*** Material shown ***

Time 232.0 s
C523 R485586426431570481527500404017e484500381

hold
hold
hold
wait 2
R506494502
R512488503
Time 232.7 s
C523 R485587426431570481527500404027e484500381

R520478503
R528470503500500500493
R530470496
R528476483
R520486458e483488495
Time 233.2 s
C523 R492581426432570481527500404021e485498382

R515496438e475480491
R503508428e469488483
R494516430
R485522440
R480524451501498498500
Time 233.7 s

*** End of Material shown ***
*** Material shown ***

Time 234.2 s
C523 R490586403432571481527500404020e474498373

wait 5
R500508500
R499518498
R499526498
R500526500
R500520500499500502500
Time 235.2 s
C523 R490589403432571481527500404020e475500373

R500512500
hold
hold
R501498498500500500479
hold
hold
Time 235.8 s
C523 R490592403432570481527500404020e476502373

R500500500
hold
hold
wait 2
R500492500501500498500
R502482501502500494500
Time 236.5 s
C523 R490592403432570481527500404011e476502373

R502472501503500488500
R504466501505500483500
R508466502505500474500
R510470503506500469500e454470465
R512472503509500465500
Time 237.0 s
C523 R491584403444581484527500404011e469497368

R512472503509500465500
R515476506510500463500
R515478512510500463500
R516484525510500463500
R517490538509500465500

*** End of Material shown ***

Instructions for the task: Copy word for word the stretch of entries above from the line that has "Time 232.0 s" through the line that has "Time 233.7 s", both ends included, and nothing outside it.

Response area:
Time 232.0 s
C523 R485586426431570481527500404017e484500381

hold
hold
hold
wait 2
R506494502
R512488503
Time 232.7 s
C523 R485587426431570481527500404027e484500381

R520478503
R528470503500500500493
R530470496
R528476483
R520486458e483488495
Time 233.2 s
C523 R492581426432570481527500404021e485498382

R515496438e475480491
R503508428e469488483
R494516430
R485522440
R480524451501498498500
Time 233.7 s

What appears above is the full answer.